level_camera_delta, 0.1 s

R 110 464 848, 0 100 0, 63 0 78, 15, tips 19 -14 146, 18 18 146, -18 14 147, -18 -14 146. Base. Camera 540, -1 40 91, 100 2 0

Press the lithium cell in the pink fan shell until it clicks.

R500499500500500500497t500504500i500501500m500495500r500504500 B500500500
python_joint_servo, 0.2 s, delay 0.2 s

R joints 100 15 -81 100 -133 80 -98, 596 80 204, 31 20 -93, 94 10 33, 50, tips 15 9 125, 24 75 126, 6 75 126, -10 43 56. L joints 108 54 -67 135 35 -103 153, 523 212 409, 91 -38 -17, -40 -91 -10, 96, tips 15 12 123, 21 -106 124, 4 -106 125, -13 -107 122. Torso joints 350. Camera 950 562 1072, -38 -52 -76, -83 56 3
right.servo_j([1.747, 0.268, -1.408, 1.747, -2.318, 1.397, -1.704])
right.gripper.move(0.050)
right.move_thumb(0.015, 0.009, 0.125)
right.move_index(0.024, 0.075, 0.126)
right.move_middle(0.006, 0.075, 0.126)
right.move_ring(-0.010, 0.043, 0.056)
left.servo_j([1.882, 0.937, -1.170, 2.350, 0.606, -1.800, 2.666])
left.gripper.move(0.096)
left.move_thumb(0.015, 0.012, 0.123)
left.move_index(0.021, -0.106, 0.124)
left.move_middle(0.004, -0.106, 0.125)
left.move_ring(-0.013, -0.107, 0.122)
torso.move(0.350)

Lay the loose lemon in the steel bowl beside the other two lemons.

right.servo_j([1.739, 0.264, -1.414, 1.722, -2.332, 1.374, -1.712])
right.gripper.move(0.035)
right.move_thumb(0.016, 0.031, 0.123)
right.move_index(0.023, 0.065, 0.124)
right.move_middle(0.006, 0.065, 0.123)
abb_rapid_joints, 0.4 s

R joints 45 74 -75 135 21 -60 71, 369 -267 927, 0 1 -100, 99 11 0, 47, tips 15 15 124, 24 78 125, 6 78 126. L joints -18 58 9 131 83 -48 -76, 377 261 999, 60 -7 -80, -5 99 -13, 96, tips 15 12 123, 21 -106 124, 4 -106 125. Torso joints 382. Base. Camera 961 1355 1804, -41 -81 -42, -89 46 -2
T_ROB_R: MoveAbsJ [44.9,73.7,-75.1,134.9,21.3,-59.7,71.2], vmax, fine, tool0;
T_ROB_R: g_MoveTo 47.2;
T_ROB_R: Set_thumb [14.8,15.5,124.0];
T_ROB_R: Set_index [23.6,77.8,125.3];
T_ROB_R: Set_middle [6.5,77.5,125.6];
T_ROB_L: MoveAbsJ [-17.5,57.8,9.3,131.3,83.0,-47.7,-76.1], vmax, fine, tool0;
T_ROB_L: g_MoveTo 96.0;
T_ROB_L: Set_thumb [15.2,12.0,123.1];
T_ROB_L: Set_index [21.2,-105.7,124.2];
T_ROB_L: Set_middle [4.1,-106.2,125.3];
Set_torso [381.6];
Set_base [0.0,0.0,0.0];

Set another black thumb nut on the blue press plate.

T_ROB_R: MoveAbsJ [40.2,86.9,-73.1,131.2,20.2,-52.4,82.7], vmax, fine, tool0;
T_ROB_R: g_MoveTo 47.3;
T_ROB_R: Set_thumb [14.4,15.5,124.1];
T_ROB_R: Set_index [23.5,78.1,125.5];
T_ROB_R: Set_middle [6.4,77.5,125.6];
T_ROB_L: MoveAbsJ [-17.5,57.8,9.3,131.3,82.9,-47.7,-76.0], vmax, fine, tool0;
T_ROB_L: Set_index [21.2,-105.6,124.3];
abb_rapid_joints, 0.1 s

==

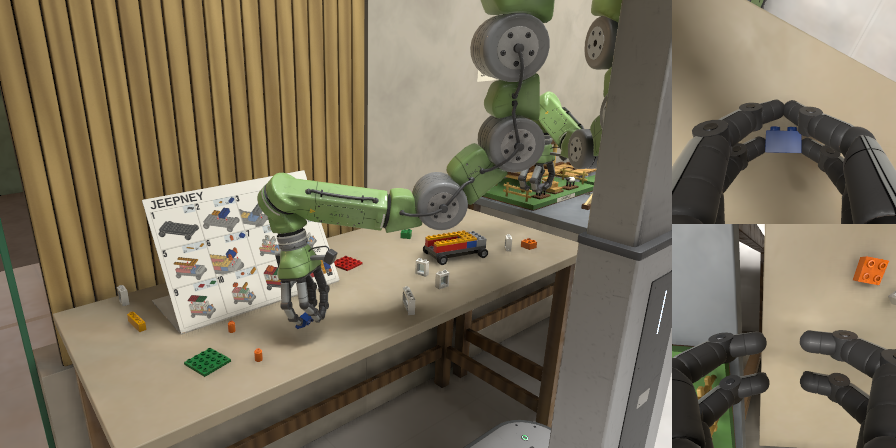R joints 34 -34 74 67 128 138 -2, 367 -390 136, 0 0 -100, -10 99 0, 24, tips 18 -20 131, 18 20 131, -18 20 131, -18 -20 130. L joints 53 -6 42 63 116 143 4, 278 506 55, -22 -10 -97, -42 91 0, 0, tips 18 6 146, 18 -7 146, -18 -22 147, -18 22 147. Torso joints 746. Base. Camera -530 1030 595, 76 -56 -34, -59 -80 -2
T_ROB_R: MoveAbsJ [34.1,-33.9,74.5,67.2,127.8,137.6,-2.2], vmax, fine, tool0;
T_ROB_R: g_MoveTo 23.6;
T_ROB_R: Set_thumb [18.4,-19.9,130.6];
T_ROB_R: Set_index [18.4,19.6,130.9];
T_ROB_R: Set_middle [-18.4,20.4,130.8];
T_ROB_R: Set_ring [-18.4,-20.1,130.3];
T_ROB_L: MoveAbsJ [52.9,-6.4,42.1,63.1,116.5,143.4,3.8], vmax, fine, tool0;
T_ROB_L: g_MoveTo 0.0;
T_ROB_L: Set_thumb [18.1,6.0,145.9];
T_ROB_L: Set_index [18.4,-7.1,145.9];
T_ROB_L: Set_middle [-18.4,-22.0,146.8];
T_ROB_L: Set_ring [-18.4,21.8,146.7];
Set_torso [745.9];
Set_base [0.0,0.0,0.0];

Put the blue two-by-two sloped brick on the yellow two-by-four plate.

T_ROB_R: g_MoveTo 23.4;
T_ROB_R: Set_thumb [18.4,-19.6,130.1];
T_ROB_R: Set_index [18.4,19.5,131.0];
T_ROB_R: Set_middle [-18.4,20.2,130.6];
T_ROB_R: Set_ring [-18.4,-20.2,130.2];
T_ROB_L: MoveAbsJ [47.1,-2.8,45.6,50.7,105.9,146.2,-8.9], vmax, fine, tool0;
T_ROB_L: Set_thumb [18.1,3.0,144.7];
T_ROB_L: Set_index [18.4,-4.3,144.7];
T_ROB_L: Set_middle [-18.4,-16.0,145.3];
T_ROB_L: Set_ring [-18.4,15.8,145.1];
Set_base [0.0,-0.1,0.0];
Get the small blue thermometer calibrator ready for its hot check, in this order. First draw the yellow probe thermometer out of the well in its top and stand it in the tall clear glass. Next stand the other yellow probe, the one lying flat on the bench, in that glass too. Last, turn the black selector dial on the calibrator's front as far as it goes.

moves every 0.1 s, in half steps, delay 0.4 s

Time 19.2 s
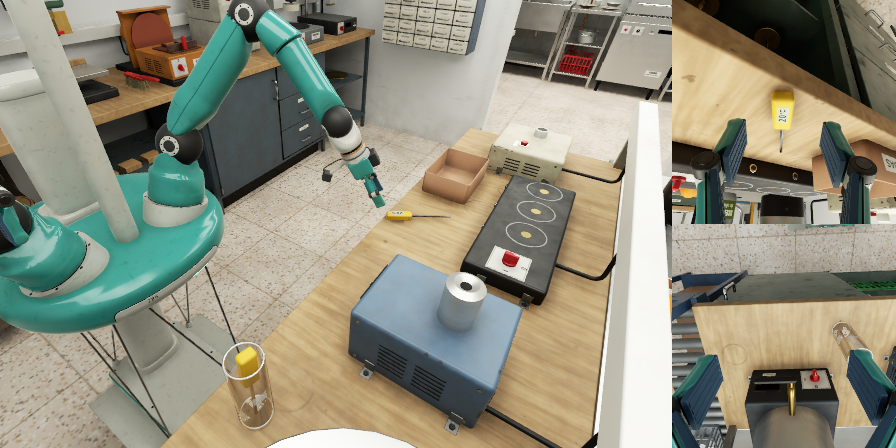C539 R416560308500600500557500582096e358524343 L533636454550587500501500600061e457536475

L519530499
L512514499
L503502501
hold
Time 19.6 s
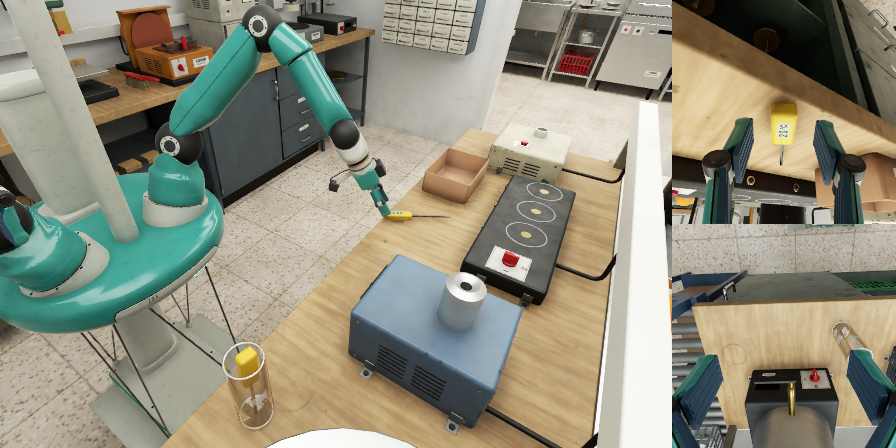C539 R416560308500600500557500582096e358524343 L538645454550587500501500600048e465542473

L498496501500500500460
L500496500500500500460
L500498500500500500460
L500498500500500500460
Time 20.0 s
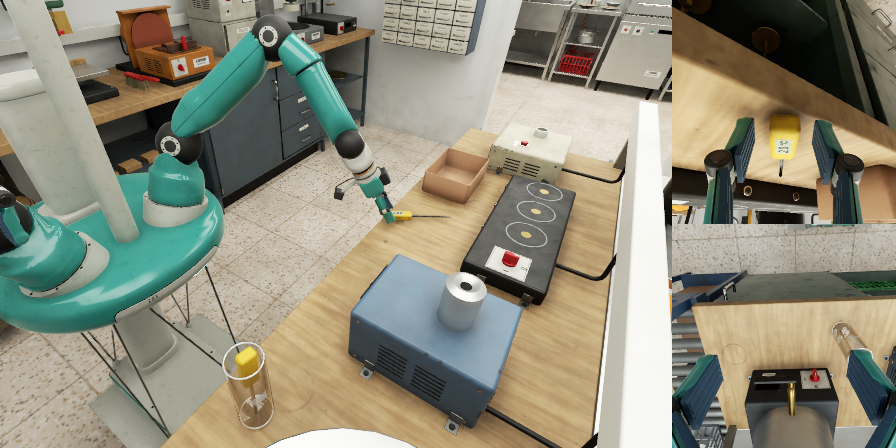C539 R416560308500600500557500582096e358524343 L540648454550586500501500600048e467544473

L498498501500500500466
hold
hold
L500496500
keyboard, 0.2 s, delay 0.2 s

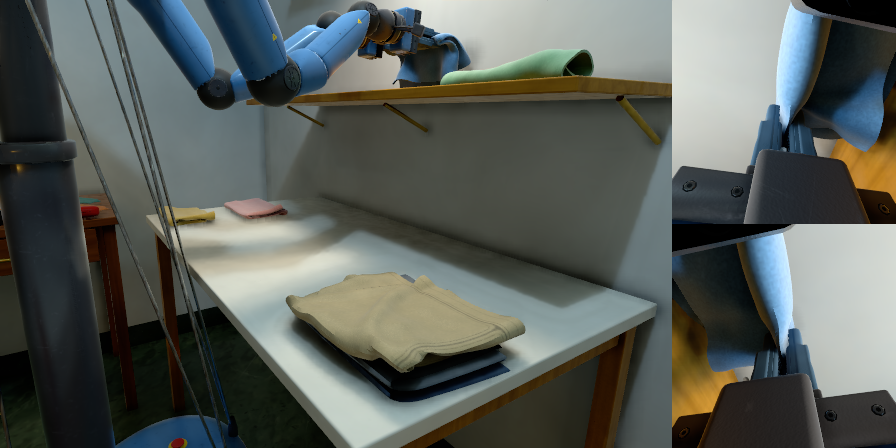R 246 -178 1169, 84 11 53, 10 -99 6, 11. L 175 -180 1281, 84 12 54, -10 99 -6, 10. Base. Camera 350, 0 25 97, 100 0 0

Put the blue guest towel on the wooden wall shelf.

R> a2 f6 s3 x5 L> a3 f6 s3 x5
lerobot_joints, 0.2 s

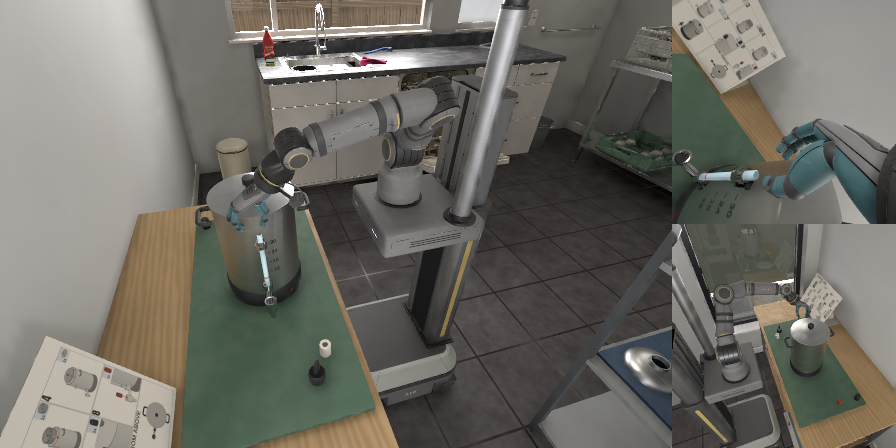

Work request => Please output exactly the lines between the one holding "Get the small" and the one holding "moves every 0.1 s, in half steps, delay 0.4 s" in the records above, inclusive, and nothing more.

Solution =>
Get the small blue thermometer calibrator ready for its hot check, in this order. First draw the yellow probe thermometer out of the well in its top and stand it in the tall clear glass. Next stand the other yellow probe, the one lying flat on the bench, in that glass too. Last, turn the black selector dial on the calibrator's front as far as it goes.

moves every 0.1 s, in half steps, delay 0.4 s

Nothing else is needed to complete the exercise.